As most writings, historical or otherwise, about women in baseball do, Moore’s ends with a question a lot of people ask:

The question, then, isn’t when women will earn a spot on the diamond next to men. They have been earning those spots for over 100 years. The question is when the men barring the gates will finally stand aside and let them in.

A bit of a controversy has bubbled up this afternoon about the specific way that question was put. The issue being whether there are/were people actively and with sharp purpose standing in the way of women in baseball to begin with, or is it more a matter of there simply not being women around today who actually could hack it if given the chance. My friend Rob Neyer is taking a lot of heat for his take on that, for example. I’m not going to wade into the specifics of his take vs. Moore’s take on that — you are smart and can go read them yourself — but I will offer some thoughts on the topic at large.

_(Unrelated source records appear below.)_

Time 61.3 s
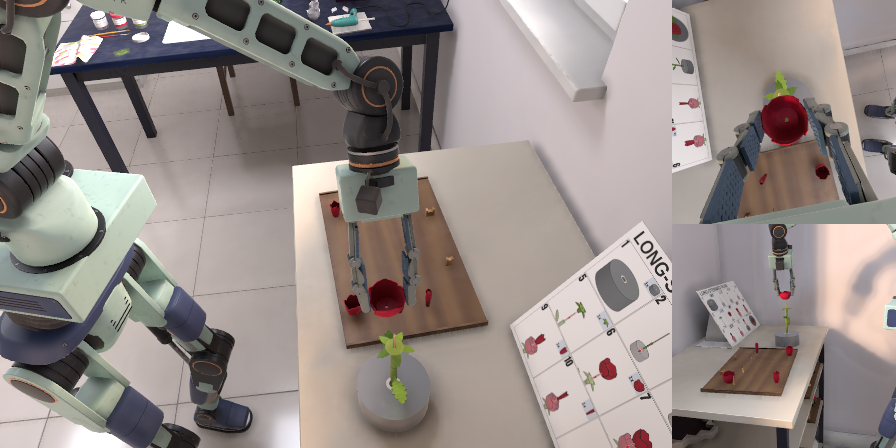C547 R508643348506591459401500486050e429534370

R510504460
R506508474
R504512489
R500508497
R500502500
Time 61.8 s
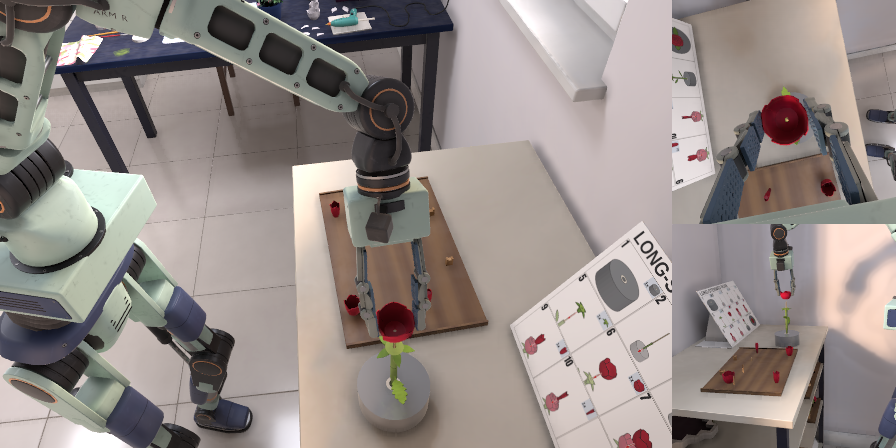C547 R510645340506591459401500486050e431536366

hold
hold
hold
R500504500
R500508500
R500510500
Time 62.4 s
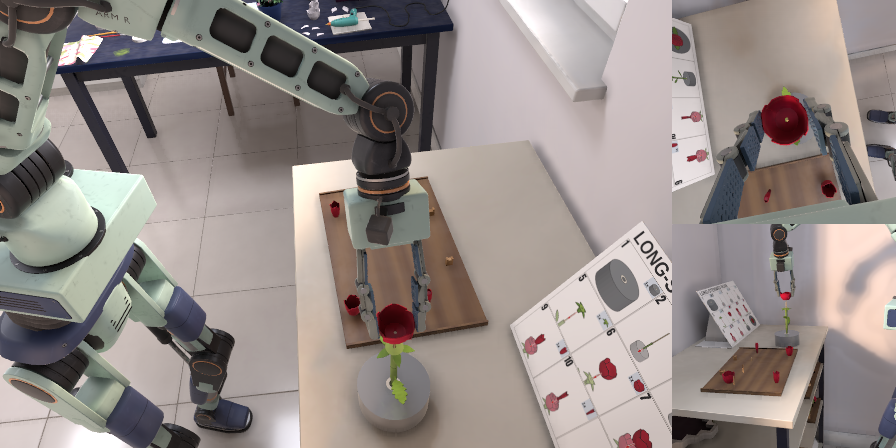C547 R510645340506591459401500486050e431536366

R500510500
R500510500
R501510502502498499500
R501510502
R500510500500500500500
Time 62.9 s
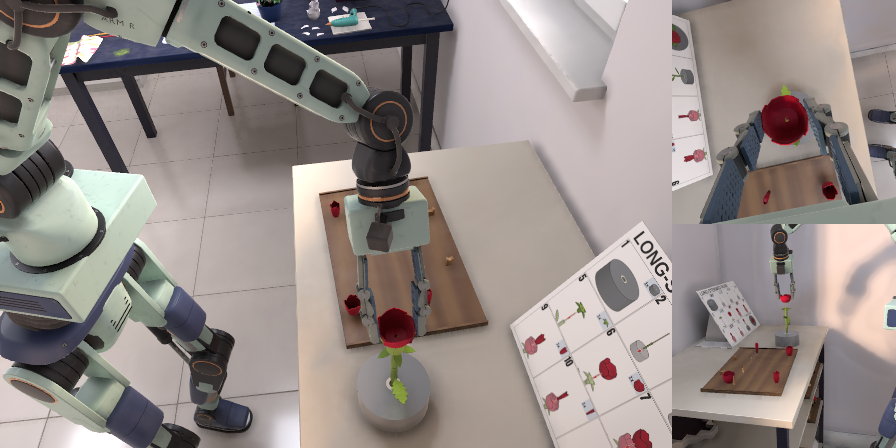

We’ll get to the ultimate question — could women play major league baseball? — last. Before we get there, let’s acknowledge a few things:

  • Baseball, given its history, is not entitled to the benefit of the doubt when it comes to barriers and controversial bright lines. It took sheer heroism to break the color barrier. It takes years of argument and cajoling to get it to adopt even the most basic and innocuous changes. It’s a conservative institution by nature that cannot, despite how far it has come, simply expect people to say “sure, baseball would totally do [X good thing] if the opportunity presented itself! It just hasn’t presented itself!” Baseball will, generally speaking, amble in the right direction. Occasionally it will do a good thing kind of quickly. But it almost always has to be pulled there. It does not lead on its own accord.
  • A couple of years ago when Pat Borzi of the now-defunct espnW wrote a story about women playing professional baseball, he spoke with nine current MLB scouts, executives and players and not one of them would go on record on the matter. Only three would offer comment at all. If we lived in a world where MLB would jump all over the chance to sign a woman to play professional baseball and would actually play her in a non-gimmicky way, you’d think someone would at least want to talk about it. But we don’t live in that world. At all. There is no evidence whatsoever that a major league organization has even broached the subject, let alone encouraged anyone to think about it internally. If it had, there would be talking points — even empty ones — rather than no-comments.
  • Anyone who simply says, out of hand, that there is no way a woman can play major league baseball competitively is just guessing. And, in all likelihood, voicing some level of prejudice, be it conscious or subconscious. Because the fact of the matter is we have no idea how women, in numbers, stack up. As Emma Span noted in her excellent New York Times piece back in June, girls and women are systematically steered away from playing baseball. The fact that a small handful play is neat, but it’s totally useless as a predictor for how they’d do if there was organized instruction and play for women that produced a critical mass of women baseball players from which the professional leagues could scout.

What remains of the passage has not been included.